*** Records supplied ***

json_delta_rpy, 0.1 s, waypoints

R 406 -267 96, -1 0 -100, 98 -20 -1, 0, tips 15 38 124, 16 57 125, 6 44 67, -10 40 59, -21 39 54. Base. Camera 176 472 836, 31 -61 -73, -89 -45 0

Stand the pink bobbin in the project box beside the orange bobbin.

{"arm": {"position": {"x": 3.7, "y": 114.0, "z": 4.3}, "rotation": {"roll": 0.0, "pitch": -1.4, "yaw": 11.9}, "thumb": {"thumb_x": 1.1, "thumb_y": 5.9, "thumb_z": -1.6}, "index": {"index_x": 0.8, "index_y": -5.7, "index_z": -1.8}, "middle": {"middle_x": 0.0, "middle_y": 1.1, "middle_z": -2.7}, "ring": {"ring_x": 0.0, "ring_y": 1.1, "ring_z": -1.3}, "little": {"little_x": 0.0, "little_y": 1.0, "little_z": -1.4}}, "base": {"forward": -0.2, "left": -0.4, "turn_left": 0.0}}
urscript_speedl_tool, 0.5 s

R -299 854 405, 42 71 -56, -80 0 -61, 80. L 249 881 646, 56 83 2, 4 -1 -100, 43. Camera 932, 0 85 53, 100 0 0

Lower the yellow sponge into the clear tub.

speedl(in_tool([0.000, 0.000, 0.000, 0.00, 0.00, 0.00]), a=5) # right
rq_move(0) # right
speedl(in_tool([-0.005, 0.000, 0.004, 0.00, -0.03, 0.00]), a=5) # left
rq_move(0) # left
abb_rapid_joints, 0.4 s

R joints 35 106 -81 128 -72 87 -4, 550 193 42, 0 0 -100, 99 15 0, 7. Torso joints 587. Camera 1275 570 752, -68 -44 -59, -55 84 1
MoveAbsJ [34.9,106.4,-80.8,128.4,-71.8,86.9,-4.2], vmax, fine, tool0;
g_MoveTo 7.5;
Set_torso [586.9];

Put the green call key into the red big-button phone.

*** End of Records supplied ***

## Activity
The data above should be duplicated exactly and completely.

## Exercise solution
json_delta_rpy, 0.1 s, waypoints

R 406 -267 96, -1 0 -100, 98 -20 -1, 0, tips 15 38 124, 16 57 125, 6 44 67, -10 40 59, -21 39 54. Base. Camera 176 472 836, 31 -61 -73, -89 -45 0

Stand the pink bobbin in the project box beside the orange bobbin.

{"arm": {"position": {"x": 3.7, "y": 114.0, "z": 4.3}, "rotation": {"roll": 0.0, "pitch": -1.4, "yaw": 11.9}, "thumb": {"thumb_x": 1.1, "thumb_y": 5.9, "thumb_z": -1.6}, "index": {"index_x": 0.8, "index_y": -5.7, "index_z": -1.8}, "middle": {"middle_x": 0.0, "middle_y": 1.1, "middle_z": -2.7}, "ring": {"ring_x": 0.0, "ring_y": 1.1, "ring_z": -1.3}, "little": {"little_x": 0.0, "little_y": 1.0, "little_z": -1.4}}, "base": {"forward": -0.2, "left": -0.4, "turn_left": 0.0}}
urscript_speedl_tool, 0.5 s

R -299 854 405, 42 71 -56, -80 0 -61, 80. L 249 881 646, 56 83 2, 4 -1 -100, 43. Camera 932, 0 85 53, 100 0 0

Lower the yellow sponge into the clear tub.

speedl(in_tool([0.000, 0.000, 0.000, 0.00, 0.00, 0.00]), a=5) # right
rq_move(0) # right
speedl(in_tool([-0.005, 0.000, 0.004, 0.00, -0.03, 0.00]), a=5) # left
rq_move(0) # left
abb_rapid_joints, 0.4 s

R joints 35 106 -81 128 -72 87 -4, 550 193 42, 0 0 -100, 99 15 0, 7. Torso joints 587. Camera 1275 570 752, -68 -44 -59, -55 84 1
MoveAbsJ [34.9,106.4,-80.8,128.4,-71.8,86.9,-4.2], vmax, fine, tool0;
g_MoveTo 7.5;
Set_torso [586.9];

Put the green call key into the red big-button phone.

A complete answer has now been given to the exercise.